Driving climate risk research

Our new WRN brochure covers all angles of our research portfolio, but in this article, we’ll touch on some of projects focussed on climate science, and the applications of these WRN collaborations for business. The Weather and Climate Hub of the WRN has been responding to increasing requirement from our industry leaders on extending our work on climate change, to explore impacts of future climate scenarios on weather extremes and applying this new understanding to financial risk modelling. New climate risk assessment frameworks need filling, new platforms require content, and complex models and data benefit from expert advice. The long relationships we have developed through the WRN, can support the acceleration of our efforts to provide climate risk advice and meaningful access to the data representing possible future scenarios and their financial impacts. By continuing this journey together, Willis Towers Watson and its academic partners can provide the guidance and new tools needed to build greater financial resilience for our clients, while also supporting important new science to be published in the peer-reviewed literature and presented at leading conferences.

Willis Towers Watson has supported a number of research projects focussed on climate change in the past. Through the WRN, we’ve driven tropical cyclone research with scientists at Princeton University to understand the impact of doubling the levels of carbon dioxide on storm activity, and supported the National Center for Atmospheric Research (NCAR), who identified an increase of the proportion of intense tropical cyclones related to climate change, as well as collaborated on developing a method to provide a global view of risk related to tropical cyclone winds around the world.

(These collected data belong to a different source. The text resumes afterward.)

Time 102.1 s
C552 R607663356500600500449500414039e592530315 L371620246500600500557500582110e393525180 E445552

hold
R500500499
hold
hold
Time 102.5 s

We’ve also looked at flood research through recent work with Newcastle University to help our clients respond to the PRA requests for climate change stress testing on increases in flood risk. And we have recently set up new projects with existing partners at Columbia University, Karlsruhe Institute of Technology, NCAR, and the National University of Singapore, which focus on the impacts of climate change on extremes relating to the key loss-driving perils such as severe convective storms (hail and tornado events), tropical cyclones and flooding. We are also investigating projects and partnerships to explore climate change impacts relating to wildfire, heat stress and health as the reach of the WRN extends to new industries to unlock new avenues for disaster risk reduction and financial success for our clients.

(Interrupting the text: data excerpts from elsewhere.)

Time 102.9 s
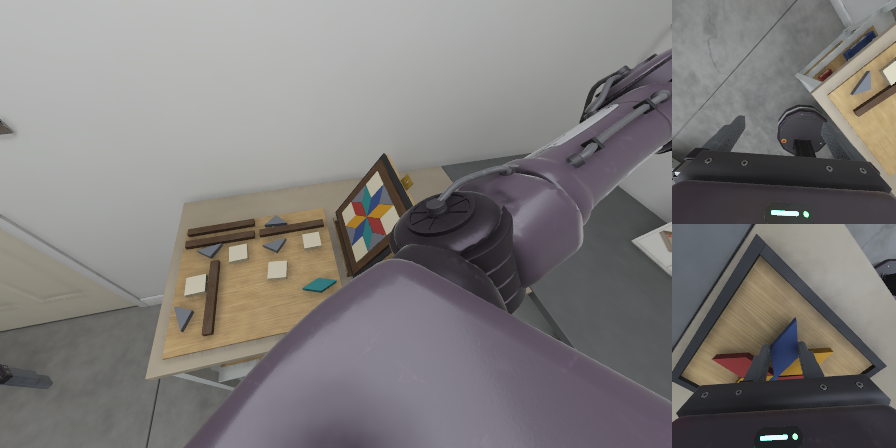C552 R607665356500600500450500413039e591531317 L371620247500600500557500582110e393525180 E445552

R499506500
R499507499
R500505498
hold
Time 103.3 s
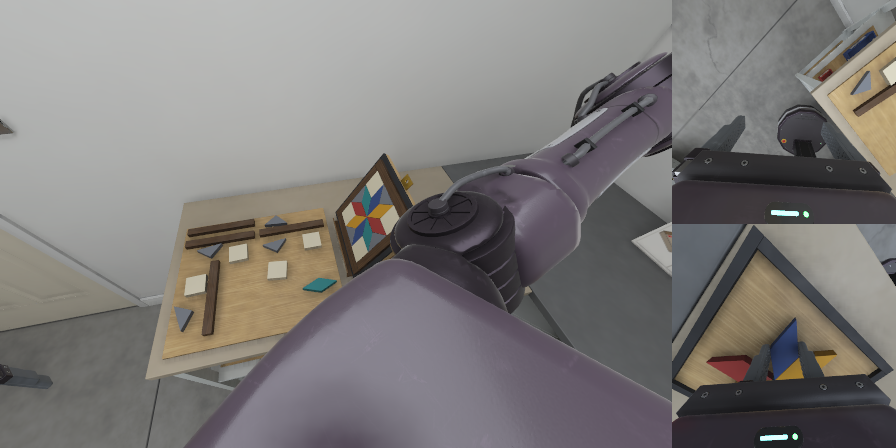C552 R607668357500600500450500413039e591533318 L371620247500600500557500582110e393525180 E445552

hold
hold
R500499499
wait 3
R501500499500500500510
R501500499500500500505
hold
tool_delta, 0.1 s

Building on strong foundations

Climate change is a theme which influences many spheres of scientific research. Through building on research into climate risk, the WRN can support our advice and services to our clients across all industries. With the confluence of regulatory pressure, public opinion and increasing analytical capability, the next few years will be an exciting time for the application of the latest research in climate science. And there is no time to waste. The effects of 1 degree of warming are already being seen around the world. Projecting into the future society’s reaction to the challenge of climate change is the biggest uncertainty in climate science, but socio-economic scenarios can be used to inform the projections of the state of the climate and environment, whichever path we take. Whether we stay on a worst case ‘business as usual’ pathway which increases the rate of global warming to reach 4 degrees Celsius or more above pre-industrial levels by 2100, or we manage to make a transition to a low or zero carbon economy in the next few decades to reduce the rate of warming to under 2 degrees Celsius to mitigate the worst effects of climate change, private and public interests will need to collaborate to adapt. The financial sector will play a key role in maintaining stability and resilience as more changes occur. At Willis Towers Watson we have been setting the foundations to help our clients to assess, monitor and manage their climate risks for many years through our industry experts, analytical capability and external collaborations, like the Willis Research Network. We now need to use those foundations to build a more climate resilient future and help our clients seize the opportunities created by the changing landscape of risks.